Supercritical CO as described above 2 In the refrigeration cycle coupling high-salt water evaporation zero-emission system, the high-temperature supercritical CO 2 The heater of the heat extraction section I is a high-temperature corrosion-resistant heater, and the material of the heater can be selected from polyvinyl chloride, polytetrafluoroethylene, polyoxymethylene, polypropylene, titanium alloy and glass fiber reinforced plastic. The number and the number of stages of the heaters can be increased along with the process design, and the number of the heaters is generally not more than 5, and the heaters are connected in parallel or in series.
Supercritical CO as described above 2 In the refrigeration cycle coupling high-salt water evaporation zero-emission system, the separator of the low-temperature flash evaporation section II is a low-temperature separator, and the material of the separator can be selected from polyvinyl chloride, polytetrafluoroethylene, polyoxymethylene, polypropylene, carbon steel, stainless steel, titanium alloy, aluminum alloy and copper. The number and the number of stages of the separators can be increased along with the process design, and the number of the separators is generally not more than 5, and the separators are connected in parallel or in series.
Further, the supercritical CO 2 The refrigeration cycle coupling high-salt water evaporation zero-emission system is also provided with a vacuum system, a vacuum pump is arranged and connected with the heater, the separator and the condenser through pipelines respectively, noncondensable gas in the system is extracted, the influence of the noncondensable gas on the vacuum degree and heat exchange of the system is prevented, and the waste water is subjected to low-temperature effective flash evaporation.
Preferably, the vacuum pump is a water ring type vacuum pump, the fresh water pump is connected with the vacuum pump through a pipeline, and the water circulation of the vacuum pump adopts fresh water cooled by the system.

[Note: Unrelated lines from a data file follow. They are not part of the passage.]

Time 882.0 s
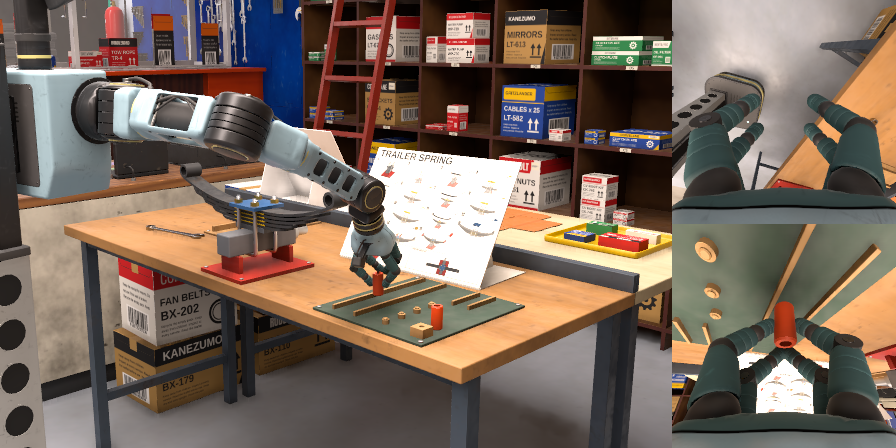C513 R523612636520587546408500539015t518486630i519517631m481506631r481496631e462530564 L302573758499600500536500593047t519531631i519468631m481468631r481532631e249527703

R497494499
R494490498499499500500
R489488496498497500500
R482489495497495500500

Supercritical CO as described above 2 In the refrigeration cycle coupling high-salt water evaporation zero-emission system, raw material liquid in a raw material liquid tank is preheated by a raw material liquid pump firstly, then enters a raw material liquid preheater, is heated by a condenser, is mixed with concentrated liquid from a separator, and is pumped into a heater and supercritical CO of a refrigeration system by a circulating pump 2 And circularly exchanging heat, and finally entering a separator. The secondary steam generated by the separator firstly heats the raw material liquid through the condenser, and is condensed into fresh water, then the fresh water is cooled again through the raw material liquid preheater, finally the fresh water is output by the fresh water pump, a small part of the secondary steam is provided with the water circulation of the vacuum pump, and the rest of the secondary steam is completely pumped out of the system. And discharging concentrated solution generated by the separator, after the concentration reaches a designed value, feeding the concentrated solution into a centrifugal machine through a discharge pump, and feeding mother solution generated by centrifugation into a heater and the separator through a mother solution pump and evaporating and crystallizing under negative pressure to obtain salt.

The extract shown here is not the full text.